Okay so testing it out:

T = \sqrt{\frac{((80\mu_0) - (2*10^{-4})}{4 \pi^2} \frac{4 \pi^2}{((\mu_0 20 I_{current}) - (B_Earth))}}

T = \sqrt{\frac{((80\mu_0) - (2*10^{-4})}{((\mu_0 20 I_{current}) - (B_Earth))}}


I= 3:


T = \sqrt{\frac{((80\mu_0) - (2*10^{-4})}{((\mu_0 20 * 3) - 5 * 10^-5)}}

\mu_0 = 4pi * 10 ^{-7}

T = \sqrt{\frac{((80(4\pi * 10 ^{-7})) - (2*10^{-4})}{((4\pi * 10 ^{-7} * 20 * 3) - 5 * 10^-5)}}


T = \sqrt{\frac{-9.95 * 10^{-5}}{((4\pi * 10 ^{-7} * 20 * 3) - 5 * 10^-5)}}

T = \sqrt{\frac{-9.95 * 10^{-5}}{2.54 * 10^{-5}}

I've obviously done something wrong here, since it's giving me the square root of a negative?

TFM

 

[Vuldoraq]

No you did the right thing.

It could be our model isn't valid beyond 2 Amps, maybe we did something wrong or you can perhaps ignore the negative, since it pertains to the direction of the total B-field and we only want the magnitude.
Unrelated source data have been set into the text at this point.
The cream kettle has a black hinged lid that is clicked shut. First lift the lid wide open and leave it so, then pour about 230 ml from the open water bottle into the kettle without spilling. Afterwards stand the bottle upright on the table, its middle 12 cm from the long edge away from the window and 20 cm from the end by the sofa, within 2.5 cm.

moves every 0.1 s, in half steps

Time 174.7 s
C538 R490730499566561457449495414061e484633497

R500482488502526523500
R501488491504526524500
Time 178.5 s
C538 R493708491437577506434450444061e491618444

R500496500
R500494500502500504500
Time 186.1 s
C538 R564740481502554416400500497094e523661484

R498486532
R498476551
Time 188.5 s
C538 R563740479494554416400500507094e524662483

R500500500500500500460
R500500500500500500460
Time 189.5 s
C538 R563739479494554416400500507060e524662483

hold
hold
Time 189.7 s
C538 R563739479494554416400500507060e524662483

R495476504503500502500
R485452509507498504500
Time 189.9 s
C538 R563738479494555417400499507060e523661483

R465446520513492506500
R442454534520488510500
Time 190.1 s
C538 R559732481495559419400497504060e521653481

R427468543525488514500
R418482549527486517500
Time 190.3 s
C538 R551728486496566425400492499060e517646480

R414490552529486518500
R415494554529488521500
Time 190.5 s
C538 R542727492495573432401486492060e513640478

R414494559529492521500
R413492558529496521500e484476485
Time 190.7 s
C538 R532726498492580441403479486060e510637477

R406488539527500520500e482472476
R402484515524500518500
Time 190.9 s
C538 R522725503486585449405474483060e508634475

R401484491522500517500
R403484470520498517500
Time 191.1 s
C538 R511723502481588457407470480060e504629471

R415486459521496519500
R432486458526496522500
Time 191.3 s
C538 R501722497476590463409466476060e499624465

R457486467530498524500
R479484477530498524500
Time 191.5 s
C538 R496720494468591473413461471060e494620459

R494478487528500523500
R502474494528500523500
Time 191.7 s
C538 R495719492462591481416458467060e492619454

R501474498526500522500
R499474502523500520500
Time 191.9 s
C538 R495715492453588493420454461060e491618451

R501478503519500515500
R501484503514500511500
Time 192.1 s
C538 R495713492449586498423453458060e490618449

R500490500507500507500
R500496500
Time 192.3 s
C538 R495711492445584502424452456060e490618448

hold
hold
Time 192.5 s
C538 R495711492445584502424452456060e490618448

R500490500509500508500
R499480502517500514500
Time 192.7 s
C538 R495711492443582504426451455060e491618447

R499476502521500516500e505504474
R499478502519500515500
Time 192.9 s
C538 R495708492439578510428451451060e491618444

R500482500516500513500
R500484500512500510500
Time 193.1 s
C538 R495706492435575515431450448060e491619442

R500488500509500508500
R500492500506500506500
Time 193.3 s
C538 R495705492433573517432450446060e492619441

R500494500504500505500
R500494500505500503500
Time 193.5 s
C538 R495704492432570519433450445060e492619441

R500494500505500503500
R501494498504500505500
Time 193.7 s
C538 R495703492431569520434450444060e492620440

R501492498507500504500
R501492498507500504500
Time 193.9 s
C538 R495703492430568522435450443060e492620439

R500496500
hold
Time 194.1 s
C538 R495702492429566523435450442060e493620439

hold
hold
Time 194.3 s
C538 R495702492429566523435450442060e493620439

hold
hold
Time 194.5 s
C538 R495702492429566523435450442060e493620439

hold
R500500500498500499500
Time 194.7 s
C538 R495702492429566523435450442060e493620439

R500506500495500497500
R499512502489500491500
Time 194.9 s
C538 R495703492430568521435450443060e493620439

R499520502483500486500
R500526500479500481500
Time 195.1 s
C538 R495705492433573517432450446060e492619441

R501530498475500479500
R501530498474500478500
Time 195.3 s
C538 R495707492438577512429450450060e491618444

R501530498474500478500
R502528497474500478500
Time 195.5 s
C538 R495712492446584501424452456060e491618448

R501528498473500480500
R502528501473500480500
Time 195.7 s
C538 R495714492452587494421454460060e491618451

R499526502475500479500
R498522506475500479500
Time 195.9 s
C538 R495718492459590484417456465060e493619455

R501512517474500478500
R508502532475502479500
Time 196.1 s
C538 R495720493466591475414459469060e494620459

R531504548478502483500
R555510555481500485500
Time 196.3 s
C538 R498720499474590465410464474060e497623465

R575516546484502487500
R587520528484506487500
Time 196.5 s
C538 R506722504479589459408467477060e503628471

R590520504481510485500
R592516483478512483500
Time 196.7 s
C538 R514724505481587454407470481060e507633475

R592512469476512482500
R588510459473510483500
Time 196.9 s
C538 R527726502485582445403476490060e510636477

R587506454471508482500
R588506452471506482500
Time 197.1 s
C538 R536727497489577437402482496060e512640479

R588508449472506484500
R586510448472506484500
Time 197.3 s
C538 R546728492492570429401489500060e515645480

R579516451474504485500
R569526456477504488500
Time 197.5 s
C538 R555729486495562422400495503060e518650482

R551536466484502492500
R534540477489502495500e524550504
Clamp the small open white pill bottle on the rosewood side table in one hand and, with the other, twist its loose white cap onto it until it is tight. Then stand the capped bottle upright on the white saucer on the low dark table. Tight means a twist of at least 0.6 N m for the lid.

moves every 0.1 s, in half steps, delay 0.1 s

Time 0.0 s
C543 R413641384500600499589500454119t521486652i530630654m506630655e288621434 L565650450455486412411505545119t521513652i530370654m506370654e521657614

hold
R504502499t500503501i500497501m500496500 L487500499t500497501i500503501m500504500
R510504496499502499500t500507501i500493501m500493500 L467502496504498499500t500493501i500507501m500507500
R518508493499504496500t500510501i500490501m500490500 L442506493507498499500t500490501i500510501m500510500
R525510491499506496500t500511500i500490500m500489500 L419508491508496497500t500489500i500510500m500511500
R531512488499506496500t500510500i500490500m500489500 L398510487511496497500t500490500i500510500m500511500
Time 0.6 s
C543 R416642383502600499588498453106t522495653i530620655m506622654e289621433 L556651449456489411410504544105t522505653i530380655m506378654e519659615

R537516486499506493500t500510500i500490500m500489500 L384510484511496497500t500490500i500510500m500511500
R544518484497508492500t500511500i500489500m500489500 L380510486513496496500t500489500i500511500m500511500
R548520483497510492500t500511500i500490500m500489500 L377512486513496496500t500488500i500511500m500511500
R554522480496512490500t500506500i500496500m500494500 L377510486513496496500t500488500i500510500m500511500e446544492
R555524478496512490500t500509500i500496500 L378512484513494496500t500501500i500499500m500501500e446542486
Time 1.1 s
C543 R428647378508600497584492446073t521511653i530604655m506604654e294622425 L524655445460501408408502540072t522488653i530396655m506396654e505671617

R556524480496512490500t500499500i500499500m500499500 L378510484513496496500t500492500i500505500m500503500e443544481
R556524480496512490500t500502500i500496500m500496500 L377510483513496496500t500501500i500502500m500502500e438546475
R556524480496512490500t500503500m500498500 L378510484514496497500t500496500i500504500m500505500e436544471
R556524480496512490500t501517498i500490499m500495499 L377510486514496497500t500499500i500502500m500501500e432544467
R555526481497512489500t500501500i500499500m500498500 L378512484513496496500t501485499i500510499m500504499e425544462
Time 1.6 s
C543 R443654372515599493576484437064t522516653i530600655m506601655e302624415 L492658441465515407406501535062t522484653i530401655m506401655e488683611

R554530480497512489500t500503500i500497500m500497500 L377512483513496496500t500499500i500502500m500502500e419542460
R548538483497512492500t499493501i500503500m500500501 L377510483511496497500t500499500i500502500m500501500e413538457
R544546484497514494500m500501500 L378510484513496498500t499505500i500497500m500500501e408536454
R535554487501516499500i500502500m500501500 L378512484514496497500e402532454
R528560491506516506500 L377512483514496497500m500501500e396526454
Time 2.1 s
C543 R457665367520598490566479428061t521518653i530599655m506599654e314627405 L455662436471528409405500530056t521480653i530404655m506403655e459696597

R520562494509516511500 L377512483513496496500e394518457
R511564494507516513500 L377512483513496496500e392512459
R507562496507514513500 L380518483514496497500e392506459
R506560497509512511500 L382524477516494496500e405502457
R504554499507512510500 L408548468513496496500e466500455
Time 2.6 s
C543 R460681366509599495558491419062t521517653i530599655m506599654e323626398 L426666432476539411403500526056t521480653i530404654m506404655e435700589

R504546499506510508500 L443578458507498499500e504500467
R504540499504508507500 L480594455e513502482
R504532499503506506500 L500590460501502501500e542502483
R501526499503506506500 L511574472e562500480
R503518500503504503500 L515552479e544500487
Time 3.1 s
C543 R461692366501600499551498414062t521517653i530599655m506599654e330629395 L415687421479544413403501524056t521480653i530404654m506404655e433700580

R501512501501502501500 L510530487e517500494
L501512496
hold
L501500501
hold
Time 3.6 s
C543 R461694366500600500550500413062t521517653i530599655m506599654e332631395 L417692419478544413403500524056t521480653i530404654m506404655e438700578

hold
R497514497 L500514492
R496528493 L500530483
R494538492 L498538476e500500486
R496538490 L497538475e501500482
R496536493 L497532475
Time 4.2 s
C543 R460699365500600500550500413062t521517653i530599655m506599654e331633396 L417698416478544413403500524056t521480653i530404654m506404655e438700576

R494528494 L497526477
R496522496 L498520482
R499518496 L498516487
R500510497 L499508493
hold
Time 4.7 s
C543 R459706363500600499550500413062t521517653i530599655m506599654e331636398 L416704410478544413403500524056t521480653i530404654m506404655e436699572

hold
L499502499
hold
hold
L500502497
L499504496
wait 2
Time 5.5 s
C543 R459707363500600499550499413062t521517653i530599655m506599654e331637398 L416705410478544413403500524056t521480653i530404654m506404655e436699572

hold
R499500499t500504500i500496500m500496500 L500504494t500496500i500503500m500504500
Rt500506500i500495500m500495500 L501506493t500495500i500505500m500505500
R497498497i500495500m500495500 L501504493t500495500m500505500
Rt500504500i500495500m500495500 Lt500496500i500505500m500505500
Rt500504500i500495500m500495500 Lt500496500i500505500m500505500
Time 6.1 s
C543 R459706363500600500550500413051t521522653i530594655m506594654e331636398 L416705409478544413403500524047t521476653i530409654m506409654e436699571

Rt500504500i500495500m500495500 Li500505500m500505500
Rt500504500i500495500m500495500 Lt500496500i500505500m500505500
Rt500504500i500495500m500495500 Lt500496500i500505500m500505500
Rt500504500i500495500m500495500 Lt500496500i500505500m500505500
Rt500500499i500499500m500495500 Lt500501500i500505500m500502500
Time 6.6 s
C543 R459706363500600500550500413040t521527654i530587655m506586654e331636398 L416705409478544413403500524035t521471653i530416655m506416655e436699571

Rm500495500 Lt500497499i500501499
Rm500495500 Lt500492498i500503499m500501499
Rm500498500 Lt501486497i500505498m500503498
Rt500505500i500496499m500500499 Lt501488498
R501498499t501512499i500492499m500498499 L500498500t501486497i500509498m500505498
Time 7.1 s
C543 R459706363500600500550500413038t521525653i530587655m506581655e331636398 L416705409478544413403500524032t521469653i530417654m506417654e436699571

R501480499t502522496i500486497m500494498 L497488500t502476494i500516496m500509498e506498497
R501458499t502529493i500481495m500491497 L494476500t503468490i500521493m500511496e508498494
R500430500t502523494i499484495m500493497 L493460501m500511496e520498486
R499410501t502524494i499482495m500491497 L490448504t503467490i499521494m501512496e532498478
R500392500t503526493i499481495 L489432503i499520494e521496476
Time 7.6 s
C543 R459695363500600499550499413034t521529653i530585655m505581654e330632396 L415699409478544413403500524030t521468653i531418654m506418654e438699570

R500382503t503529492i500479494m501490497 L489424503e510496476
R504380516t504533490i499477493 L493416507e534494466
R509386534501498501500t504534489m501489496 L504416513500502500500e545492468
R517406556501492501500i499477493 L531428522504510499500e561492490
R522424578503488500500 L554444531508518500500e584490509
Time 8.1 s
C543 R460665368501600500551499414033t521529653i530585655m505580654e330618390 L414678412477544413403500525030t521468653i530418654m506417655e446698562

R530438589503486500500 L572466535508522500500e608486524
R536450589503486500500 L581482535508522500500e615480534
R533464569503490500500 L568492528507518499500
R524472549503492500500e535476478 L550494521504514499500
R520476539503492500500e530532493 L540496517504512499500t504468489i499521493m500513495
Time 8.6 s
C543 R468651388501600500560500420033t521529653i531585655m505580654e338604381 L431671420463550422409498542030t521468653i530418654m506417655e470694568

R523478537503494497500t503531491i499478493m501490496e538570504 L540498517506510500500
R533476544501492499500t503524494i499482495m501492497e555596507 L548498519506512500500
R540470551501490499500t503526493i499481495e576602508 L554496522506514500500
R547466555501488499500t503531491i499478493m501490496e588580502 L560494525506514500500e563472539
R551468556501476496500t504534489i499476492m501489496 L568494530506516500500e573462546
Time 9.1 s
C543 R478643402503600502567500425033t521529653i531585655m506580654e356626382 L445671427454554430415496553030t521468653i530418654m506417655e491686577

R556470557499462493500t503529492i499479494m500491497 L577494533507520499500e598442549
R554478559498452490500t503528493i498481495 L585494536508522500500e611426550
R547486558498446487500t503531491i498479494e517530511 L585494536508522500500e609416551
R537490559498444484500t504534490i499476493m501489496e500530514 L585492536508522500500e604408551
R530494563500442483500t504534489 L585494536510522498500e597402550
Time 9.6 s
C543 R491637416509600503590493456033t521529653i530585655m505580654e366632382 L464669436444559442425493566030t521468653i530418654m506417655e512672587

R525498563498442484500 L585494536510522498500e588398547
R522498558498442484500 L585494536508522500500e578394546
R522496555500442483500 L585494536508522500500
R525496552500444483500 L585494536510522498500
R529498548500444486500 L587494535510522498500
If you do ignore the negative you get 1.98 s, which is close to the period with 1 Amp, which you would expect it to be.

I'm not sure...

 

[Vuldoraq]

I think that when the solenoids field exceeds the Eaths the magnet will flip around and align with the solenoid instead. That means in our predefined coordinate system the magnet dipole gets reversed, and so another minus sign comes in and cancels the one from the solenoid field exceeding the Earths. Does that make sense?